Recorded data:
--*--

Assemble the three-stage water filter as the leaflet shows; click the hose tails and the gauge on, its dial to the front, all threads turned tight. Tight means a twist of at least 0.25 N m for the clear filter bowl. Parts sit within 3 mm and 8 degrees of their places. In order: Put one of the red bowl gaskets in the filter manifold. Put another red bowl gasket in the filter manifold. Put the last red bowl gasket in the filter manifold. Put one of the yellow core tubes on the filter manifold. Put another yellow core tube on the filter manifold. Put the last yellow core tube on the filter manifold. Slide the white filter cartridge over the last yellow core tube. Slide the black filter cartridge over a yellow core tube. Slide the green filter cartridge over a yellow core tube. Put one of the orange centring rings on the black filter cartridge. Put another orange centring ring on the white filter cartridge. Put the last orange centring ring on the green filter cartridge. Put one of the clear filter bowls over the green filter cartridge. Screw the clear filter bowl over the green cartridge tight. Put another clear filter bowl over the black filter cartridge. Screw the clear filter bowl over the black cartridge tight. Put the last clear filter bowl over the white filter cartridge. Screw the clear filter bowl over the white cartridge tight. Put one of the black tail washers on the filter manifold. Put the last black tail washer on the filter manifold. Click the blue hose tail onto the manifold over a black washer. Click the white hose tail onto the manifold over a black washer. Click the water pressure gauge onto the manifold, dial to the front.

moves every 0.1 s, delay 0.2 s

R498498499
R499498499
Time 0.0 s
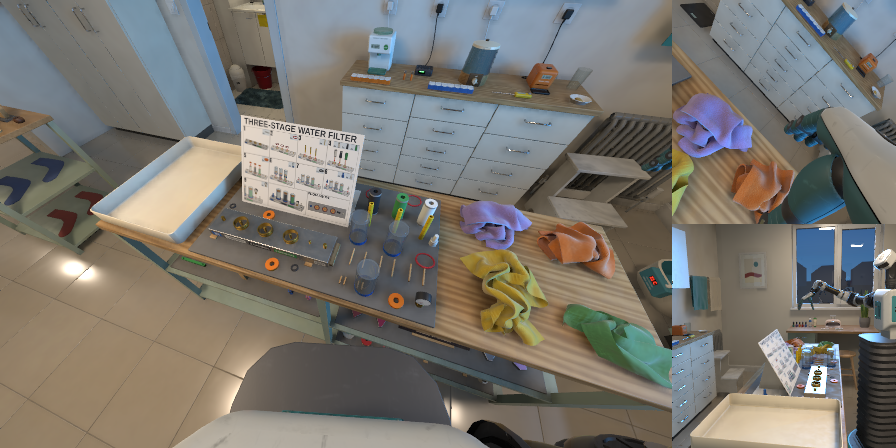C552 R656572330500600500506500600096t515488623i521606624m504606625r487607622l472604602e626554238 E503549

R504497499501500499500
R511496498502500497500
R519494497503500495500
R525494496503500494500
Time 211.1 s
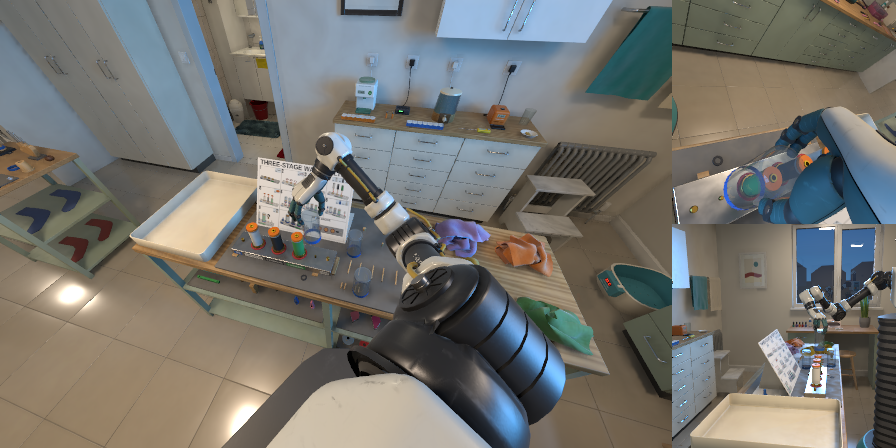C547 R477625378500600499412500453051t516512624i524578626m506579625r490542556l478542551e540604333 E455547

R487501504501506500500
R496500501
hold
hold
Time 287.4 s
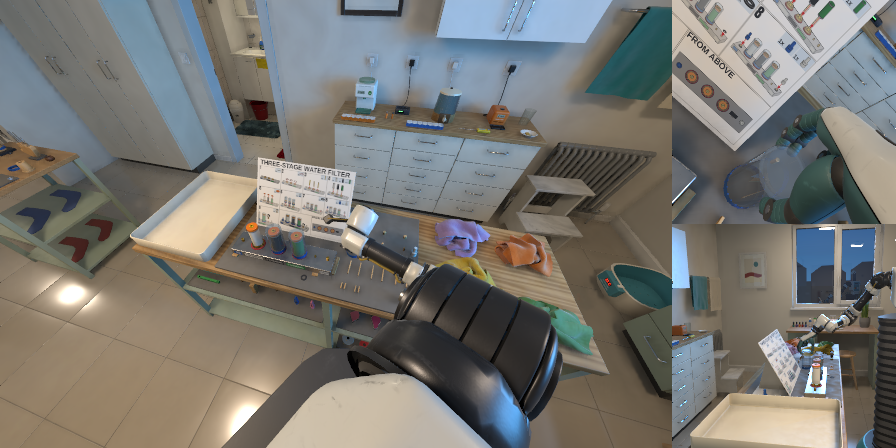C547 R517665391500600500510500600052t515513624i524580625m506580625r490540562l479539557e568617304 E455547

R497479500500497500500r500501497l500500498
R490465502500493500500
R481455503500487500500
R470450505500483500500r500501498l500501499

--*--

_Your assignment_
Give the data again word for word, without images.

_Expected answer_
Assemble the three-stage water filter as the leaflet shows; click the hose tails and the gauge on, its dial to the front, all threads turned tight. Tight means a twist of at least 0.25 N m for the clear filter bowl. Parts sit within 3 mm and 8 degrees of their places. In order: Put one of the red bowl gaskets in the filter manifold. Put another red bowl gasket in the filter manifold. Put the last red bowl gasket in the filter manifold. Put one of the yellow core tubes on the filter manifold. Put another yellow core tube on the filter manifold. Put the last yellow core tube on the filter manifold. Slide the white filter cartridge over the last yellow core tube. Slide the black filter cartridge over a yellow core tube. Slide the green filter cartridge over a yellow core tube. Put one of the orange centring rings on the black filter cartridge. Put another orange centring ring on the white filter cartridge. Put the last orange centring ring on the green filter cartridge. Put one of the clear filter bowls over the green filter cartridge. Screw the clear filter bowl over the green cartridge tight. Put another clear filter bowl over the black filter cartridge. Screw the clear filter bowl over the black cartridge tight. Put the last clear filter bowl over the white filter cartridge. Screw the clear filter bowl over the white cartridge tight. Put one of the black tail washers on the filter manifold. Put the last black tail washer on the filter manifold. Click the blue hose tail onto the manifold over a black washer. Click the white hose tail onto the manifold over a black washer. Click the water pressure gauge onto the manifold, dial to the front.

moves every 0.1 s, delay 0.2 s

R498498499
R499498499
Time 0.0 s
C552 R656572330500600500506500600096t515488623i521606624m504606625r487607622l472604602e626554238 E503549

R504497499501500499500
R511496498502500497500
R519494497503500495500
R525494496503500494500
Time 211.1 s
C547 R477625378500600499412500453051t516512624i524578626m506579625r490542556l478542551e540604333 E455547

R487501504501506500500
R496500501
hold
hold
Time 287.4 s
C547 R517665391500600500510500600052t515513624i524580625m506580625r490540562l479539557e568617304 E455547

R497479500500497500500r500501497l500500498
R490465502500493500500
R481455503500487500500
R470450505500483500500r500501498l500501499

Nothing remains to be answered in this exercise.